In all three coached swim sessions this week I found myself having to explain the difference between a build set and a descending set yet again. Here’s what they mean:
Building: within each rep of the build set the swimmer should increase their speed from slow to fast. So when I give “2x 50m front crawl – building” I’m expecting the swimmer to start each 50m easy and pick up the speed to finish that 50m hard. Speed is building within each rep.
Descending: within a descending set each rep should be faster than the previous one. So when I give “3x 100m front crawl – descending” I’m expecting the first rep to be at an easy pace, the second steady and the third fast. How each individual rep is paced isn’t so important, but each one should be faster than the last. I know, it’s called a descending set yet the speed is increasing – this is what confuses most people. Speed is increasing, but this means the time taken for each rep is decreasing, you’re descending the time you take. Given swim coaches are usually watching the pool clock to time reps from our perspective the set is descending.
I doubt this will be the last time I have to explain these terms.

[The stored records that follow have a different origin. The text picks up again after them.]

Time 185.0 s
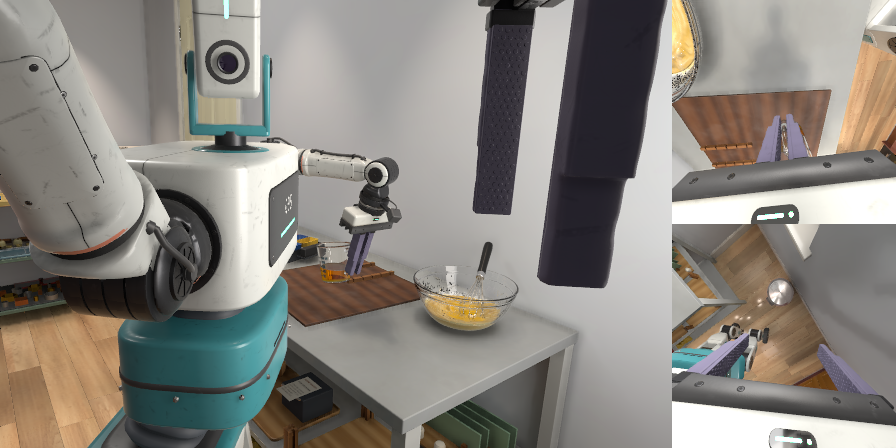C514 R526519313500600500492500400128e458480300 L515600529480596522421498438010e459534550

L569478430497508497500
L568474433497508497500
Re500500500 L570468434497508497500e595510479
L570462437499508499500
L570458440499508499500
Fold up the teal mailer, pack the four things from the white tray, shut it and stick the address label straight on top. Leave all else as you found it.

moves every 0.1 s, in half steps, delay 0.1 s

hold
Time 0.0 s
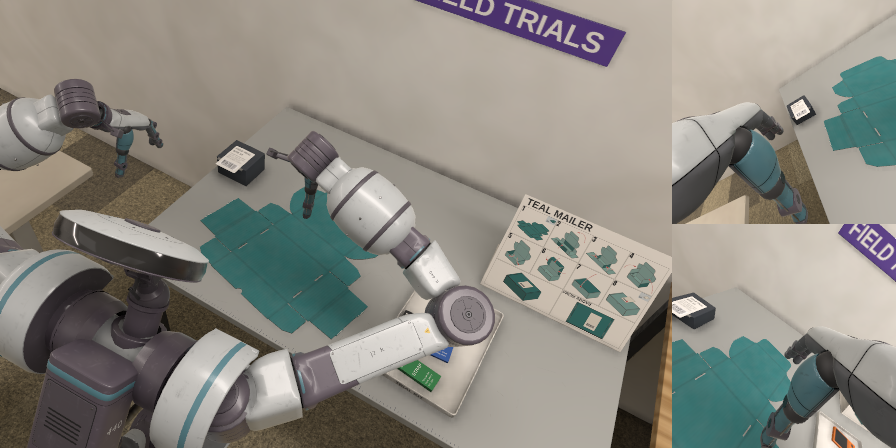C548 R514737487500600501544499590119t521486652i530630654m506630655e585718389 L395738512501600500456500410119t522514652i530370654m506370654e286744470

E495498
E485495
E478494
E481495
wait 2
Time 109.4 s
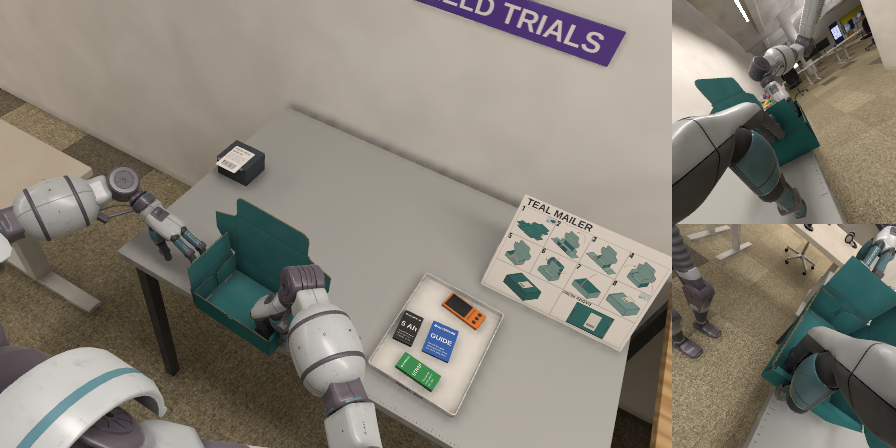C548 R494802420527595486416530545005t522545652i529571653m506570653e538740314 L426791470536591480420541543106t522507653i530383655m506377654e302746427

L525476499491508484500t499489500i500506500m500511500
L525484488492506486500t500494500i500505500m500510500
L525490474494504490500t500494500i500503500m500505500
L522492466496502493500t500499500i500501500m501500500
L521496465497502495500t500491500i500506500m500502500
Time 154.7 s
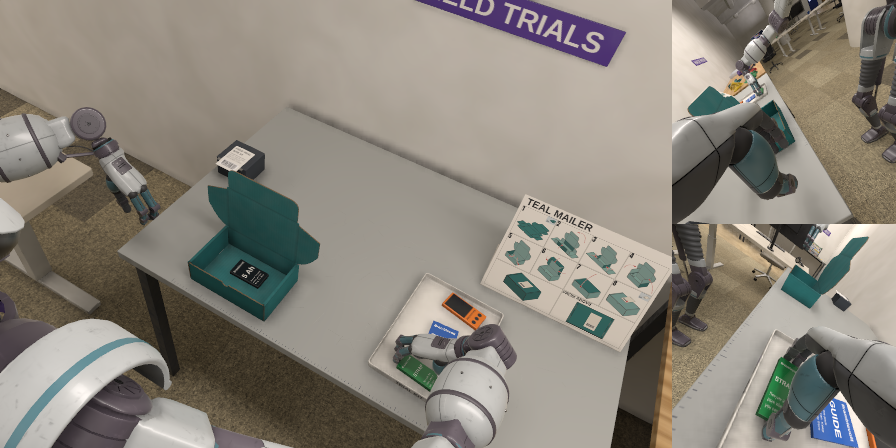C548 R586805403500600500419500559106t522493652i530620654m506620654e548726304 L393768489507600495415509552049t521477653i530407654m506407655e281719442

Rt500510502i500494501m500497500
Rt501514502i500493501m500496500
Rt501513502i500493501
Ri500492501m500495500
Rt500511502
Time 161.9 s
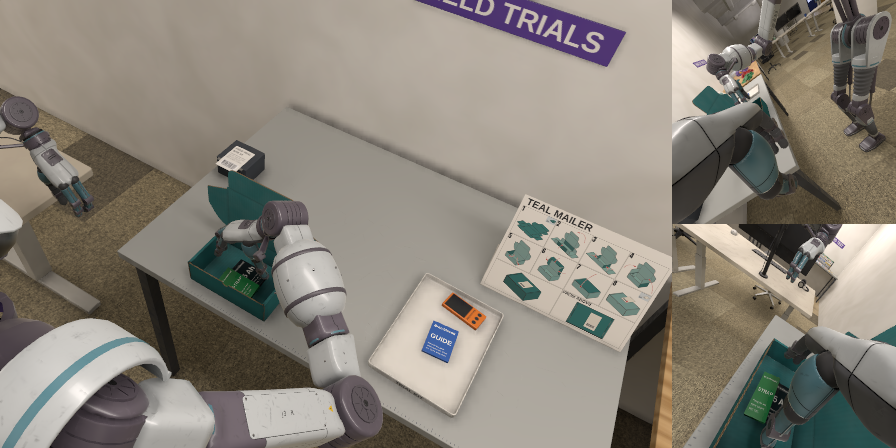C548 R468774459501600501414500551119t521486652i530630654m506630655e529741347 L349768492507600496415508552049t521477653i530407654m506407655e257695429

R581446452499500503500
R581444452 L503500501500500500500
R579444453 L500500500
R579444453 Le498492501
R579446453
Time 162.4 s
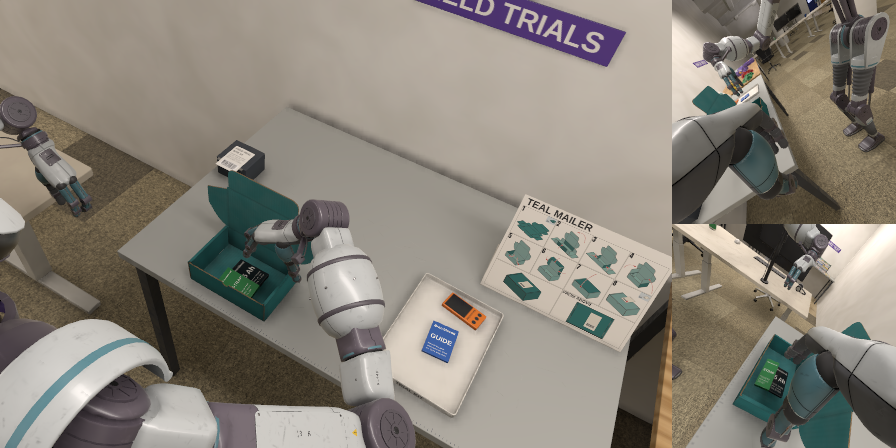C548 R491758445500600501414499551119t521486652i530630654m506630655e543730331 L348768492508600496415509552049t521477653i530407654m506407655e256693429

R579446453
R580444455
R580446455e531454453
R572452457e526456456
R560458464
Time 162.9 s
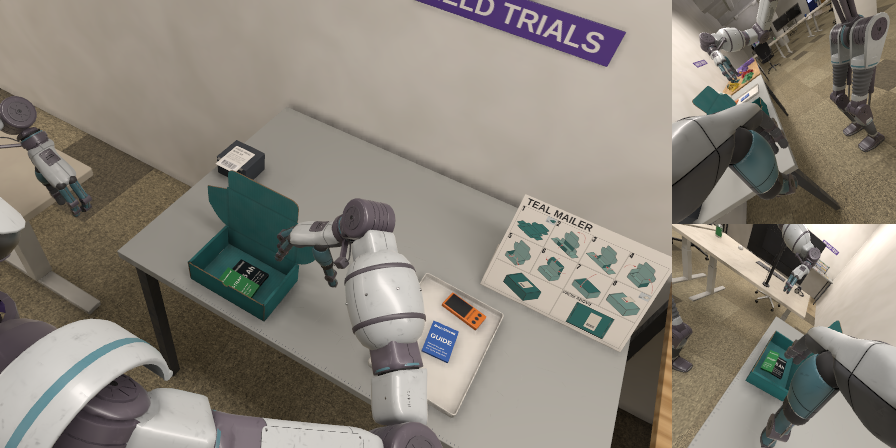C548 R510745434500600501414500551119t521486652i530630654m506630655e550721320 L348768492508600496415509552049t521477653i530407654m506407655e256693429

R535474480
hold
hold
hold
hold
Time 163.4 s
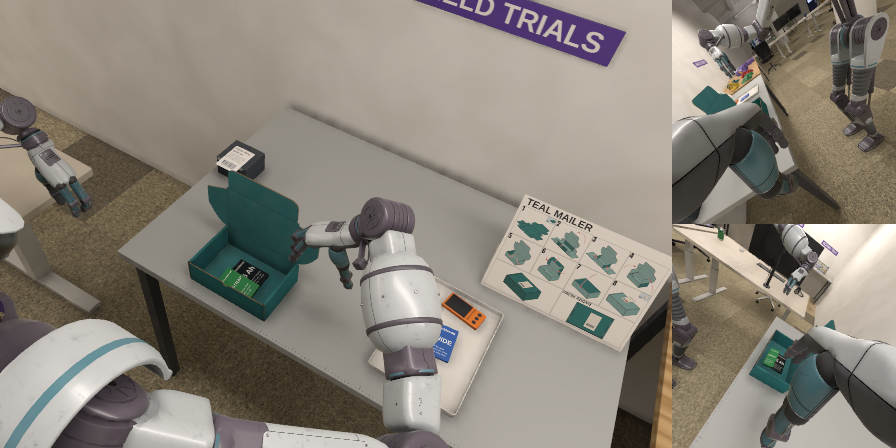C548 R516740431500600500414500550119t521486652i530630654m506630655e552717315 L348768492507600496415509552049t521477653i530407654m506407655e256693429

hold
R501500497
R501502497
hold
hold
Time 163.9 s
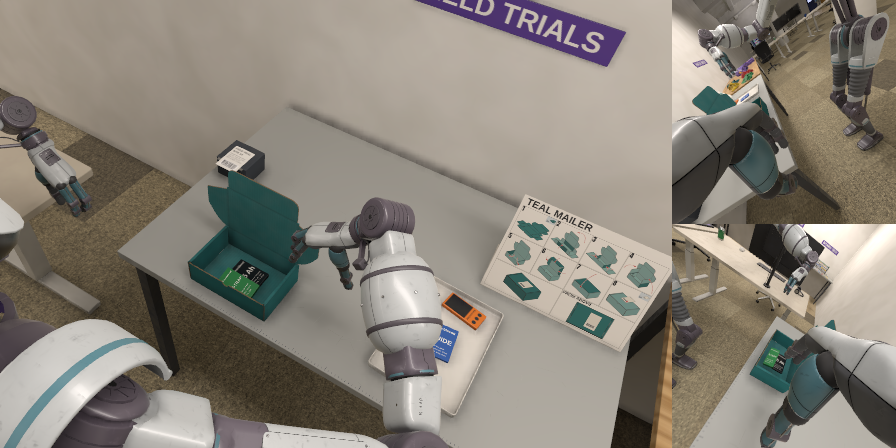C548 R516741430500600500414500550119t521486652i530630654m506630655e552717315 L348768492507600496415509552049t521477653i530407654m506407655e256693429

Tuesday, 11th February 2014 – Endurance Swim Session
Warm Up | ||
---|---|---|
300m Front crawl – easy | ||
2x | 50m As 25m front scull, 25m front crawl on 15s rest | |
2x | 50m Front crawl – building on 15s rest | |
2x | 50m As 25m fist drill, 25m front crawl on 15s rest | |
2x | 50m Front crawl – building on 15s rest | |
3x | 100m Front crawl – descending on 25s rest | |
1,000m | ||
Main Set | ||
4/5/6x | 200m Front crawl – steady on 30s rest Last rep (last 2 reps if doing 6) hard on 40s rest |
|
4/5/6x | 100m Front crawl – steady on 20s rest Last 2 reps (last rep if doing 4) hard on 30s rest |
|
2,200m-2,800m | ||
Cool Down | ||
200m Choice – easy | ||
2,400m-3,000m |
There’s a lot of variation within Tuesday’s set reflecting the broad range of abilities that come to the two sessions. Stronger swimmers get more distance and more of the higher intensity reps, while the weaker swimmers have a more manageable load and are given more opportunity to focus on improving their stroke.
Thursday, 13th February 2014 – Endurance Swim Session
Warm Up | ||
---|---|---|
400m Front crawl – easy | ||
2x | 50m As 25m front scull, 25m front crawl on 15s rest | |
2x | 50m As 25m doggy paddle, 25m front crawl on 15s rest | |
4x | 50m Front crawl – descending on 20s rest | |
800m | ||
Main Set | ||
4/5x | 100m Front crawl – building on 5s rest 300m Front crawl – easy/steady (pull buoy optional) on 40s rest |
|
2,400m-2,800m | ||
Main Set B | ||
2/3x | 100m As 50 drill, 50 front crawl on 20s rest 2x 200m front crawl – steady on 30s rest drills: straight arm recovery, finger drag, broken arrow |
|
3,400m-4,300m | ||
Alternative Main Set B | ||
What we actually did this morning. | ||
4x | 100m Medley on 20s rest 200m front crawl – paddle and pull buoy on 30s rest |
|
3,600m-4,000m | ||
Cool Down | ||
200m Choice – easy | ||
3,600m-4,500m |
Thursday has also become far more varied as we’ve restructured to allow swimmers to book in for either an hour or the full 90 minutes. Sessions will now be planned with a main set that finishes at the hour and an additional 30 minute set for those carrying on. As the only swimmer to book in for the full session today was competent in all the strokes I switched the end of the session to incorporate some medley.